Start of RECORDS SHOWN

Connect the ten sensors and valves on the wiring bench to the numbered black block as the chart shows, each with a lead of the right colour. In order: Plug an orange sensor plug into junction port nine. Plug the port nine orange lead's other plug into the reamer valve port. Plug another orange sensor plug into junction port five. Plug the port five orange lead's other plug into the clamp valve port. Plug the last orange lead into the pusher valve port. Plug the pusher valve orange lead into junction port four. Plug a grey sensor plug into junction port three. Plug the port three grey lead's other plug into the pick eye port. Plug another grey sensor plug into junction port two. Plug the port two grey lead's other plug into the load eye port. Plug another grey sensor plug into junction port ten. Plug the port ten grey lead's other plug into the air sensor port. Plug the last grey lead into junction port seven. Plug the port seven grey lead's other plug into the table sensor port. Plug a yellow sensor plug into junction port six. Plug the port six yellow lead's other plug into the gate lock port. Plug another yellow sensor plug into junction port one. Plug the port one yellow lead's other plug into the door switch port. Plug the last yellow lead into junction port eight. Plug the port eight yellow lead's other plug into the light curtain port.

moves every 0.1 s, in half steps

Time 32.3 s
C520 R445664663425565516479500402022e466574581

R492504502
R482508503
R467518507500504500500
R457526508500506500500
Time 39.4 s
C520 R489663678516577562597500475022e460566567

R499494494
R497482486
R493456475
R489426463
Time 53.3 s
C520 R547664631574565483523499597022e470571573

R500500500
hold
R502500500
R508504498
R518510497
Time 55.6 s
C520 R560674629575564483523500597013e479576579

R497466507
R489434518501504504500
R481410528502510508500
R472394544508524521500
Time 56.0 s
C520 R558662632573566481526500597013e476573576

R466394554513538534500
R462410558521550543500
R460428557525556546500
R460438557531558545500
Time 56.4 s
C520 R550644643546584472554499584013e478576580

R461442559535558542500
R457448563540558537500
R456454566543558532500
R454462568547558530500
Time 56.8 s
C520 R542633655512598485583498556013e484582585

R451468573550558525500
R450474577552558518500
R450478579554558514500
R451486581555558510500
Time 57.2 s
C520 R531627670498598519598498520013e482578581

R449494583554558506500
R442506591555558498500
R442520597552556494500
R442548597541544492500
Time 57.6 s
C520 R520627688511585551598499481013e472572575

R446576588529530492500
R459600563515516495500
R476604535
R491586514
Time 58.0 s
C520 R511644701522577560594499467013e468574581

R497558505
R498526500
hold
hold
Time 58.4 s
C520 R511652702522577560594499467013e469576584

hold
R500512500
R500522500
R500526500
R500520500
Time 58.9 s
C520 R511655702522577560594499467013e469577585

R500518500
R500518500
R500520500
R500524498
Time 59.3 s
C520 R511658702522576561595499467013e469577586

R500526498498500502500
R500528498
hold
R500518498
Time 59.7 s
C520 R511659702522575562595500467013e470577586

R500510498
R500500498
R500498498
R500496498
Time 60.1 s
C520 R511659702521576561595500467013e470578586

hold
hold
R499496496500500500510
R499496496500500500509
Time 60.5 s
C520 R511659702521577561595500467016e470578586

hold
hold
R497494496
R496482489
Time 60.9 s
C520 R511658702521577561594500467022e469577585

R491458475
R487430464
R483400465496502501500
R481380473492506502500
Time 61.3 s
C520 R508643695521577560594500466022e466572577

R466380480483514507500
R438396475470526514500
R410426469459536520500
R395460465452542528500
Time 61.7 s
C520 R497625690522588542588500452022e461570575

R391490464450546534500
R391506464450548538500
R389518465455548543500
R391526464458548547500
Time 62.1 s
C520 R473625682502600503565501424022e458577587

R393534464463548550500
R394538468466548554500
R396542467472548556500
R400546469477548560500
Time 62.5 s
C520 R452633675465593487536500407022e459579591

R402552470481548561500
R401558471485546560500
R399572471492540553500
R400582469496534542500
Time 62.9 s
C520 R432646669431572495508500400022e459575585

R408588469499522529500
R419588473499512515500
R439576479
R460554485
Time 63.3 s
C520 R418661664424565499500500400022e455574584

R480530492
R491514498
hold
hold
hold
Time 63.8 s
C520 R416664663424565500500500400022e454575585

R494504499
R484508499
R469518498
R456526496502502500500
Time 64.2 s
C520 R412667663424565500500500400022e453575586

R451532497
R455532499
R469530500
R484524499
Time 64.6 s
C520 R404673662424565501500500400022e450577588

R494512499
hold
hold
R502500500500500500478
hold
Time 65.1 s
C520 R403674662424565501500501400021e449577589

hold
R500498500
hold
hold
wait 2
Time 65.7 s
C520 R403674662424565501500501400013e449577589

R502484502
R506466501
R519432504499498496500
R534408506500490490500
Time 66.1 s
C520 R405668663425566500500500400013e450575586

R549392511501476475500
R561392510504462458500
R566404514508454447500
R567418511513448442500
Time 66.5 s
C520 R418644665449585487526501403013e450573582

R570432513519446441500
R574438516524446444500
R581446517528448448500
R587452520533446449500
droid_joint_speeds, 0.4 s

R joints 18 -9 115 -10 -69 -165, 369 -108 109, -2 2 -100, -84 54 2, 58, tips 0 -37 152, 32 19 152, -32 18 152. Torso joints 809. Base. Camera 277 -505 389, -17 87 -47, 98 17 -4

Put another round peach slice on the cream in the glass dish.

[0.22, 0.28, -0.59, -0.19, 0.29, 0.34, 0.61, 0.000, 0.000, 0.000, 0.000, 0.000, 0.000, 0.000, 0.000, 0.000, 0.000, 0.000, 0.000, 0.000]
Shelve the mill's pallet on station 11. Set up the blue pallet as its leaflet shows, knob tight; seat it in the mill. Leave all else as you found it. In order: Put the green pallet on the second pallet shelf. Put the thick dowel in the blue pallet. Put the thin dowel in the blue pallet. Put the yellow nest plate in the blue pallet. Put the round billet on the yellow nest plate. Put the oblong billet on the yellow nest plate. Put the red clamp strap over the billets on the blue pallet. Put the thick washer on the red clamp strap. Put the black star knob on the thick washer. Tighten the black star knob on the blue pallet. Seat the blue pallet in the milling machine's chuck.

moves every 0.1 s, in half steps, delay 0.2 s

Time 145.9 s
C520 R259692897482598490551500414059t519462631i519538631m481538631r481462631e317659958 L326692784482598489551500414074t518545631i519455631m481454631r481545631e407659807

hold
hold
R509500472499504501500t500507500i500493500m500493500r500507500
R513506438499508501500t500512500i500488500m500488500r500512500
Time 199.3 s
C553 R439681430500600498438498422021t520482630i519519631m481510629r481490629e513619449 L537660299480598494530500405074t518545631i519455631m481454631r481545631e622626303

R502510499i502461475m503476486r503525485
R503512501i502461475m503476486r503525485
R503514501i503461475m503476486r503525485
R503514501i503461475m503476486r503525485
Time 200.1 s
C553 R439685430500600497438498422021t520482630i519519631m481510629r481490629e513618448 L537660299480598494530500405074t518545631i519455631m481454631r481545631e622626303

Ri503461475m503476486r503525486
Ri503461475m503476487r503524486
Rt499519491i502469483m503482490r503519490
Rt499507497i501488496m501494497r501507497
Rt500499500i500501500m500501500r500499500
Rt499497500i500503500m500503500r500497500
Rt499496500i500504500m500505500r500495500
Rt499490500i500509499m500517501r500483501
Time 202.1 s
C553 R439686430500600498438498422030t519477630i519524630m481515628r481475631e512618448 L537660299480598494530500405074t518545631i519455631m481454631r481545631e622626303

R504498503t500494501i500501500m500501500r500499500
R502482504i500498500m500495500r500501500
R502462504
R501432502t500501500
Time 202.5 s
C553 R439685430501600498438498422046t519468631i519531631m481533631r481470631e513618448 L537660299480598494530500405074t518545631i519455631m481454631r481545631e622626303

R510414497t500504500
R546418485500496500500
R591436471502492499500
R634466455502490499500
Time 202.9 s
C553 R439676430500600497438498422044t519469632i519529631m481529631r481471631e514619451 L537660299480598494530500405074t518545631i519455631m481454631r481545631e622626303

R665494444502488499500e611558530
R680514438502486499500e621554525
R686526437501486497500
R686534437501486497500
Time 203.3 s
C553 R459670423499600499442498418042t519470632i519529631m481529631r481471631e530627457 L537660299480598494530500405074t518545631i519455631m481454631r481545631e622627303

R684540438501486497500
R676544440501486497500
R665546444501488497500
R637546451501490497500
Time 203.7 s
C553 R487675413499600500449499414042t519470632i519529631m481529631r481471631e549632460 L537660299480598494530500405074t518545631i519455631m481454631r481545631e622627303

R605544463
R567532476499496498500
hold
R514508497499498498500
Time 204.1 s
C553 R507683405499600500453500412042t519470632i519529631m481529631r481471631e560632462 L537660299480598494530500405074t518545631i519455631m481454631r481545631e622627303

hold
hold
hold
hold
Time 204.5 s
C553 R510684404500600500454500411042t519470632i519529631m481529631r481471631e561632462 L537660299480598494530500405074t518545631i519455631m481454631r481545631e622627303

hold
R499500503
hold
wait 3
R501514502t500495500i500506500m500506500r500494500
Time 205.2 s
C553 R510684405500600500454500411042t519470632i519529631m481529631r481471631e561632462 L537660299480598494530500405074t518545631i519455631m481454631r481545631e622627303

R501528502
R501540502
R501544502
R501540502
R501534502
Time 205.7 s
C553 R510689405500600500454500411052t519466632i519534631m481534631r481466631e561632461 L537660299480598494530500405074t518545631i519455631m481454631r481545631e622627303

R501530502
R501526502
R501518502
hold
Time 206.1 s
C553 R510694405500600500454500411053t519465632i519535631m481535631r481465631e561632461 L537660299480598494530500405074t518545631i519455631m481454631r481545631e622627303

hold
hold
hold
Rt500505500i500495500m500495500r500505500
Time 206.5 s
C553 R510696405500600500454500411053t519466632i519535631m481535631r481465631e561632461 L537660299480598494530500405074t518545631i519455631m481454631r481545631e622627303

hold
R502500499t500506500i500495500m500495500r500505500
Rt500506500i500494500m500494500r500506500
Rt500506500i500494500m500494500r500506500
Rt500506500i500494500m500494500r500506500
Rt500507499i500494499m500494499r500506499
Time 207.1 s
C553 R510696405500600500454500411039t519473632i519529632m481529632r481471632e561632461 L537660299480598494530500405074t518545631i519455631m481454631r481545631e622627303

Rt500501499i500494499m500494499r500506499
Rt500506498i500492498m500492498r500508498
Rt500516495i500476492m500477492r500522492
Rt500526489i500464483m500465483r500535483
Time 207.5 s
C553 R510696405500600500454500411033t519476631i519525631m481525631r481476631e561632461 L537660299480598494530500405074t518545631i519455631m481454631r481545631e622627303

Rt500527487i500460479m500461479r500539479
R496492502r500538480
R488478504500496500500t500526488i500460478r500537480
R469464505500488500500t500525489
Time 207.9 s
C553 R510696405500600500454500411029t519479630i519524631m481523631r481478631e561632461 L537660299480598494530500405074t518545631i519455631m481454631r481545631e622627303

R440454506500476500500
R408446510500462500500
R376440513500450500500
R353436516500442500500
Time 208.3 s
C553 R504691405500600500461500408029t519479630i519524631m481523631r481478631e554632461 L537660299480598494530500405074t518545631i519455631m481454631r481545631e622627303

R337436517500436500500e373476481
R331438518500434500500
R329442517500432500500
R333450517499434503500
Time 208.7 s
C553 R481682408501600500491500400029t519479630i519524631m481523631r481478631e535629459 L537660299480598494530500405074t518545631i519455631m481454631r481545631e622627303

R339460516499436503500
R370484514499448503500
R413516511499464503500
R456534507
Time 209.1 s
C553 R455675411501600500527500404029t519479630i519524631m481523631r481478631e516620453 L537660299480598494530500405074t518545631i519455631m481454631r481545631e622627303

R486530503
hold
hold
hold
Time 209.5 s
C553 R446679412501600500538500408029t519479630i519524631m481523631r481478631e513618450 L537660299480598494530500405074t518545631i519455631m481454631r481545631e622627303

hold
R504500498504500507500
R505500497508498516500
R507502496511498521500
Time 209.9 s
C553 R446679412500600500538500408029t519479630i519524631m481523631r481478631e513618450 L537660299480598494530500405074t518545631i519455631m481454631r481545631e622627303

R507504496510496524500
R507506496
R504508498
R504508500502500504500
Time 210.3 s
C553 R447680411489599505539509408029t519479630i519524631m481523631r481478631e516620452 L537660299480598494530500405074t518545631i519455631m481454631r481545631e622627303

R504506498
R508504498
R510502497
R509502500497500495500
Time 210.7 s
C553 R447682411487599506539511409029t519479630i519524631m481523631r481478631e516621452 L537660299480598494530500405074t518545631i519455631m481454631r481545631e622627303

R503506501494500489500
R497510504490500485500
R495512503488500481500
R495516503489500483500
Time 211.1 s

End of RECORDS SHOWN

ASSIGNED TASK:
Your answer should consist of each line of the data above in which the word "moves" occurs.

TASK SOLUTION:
moves every 0.1 s, in half steps
moves every 0.1 s, in half steps, delay 0.2 s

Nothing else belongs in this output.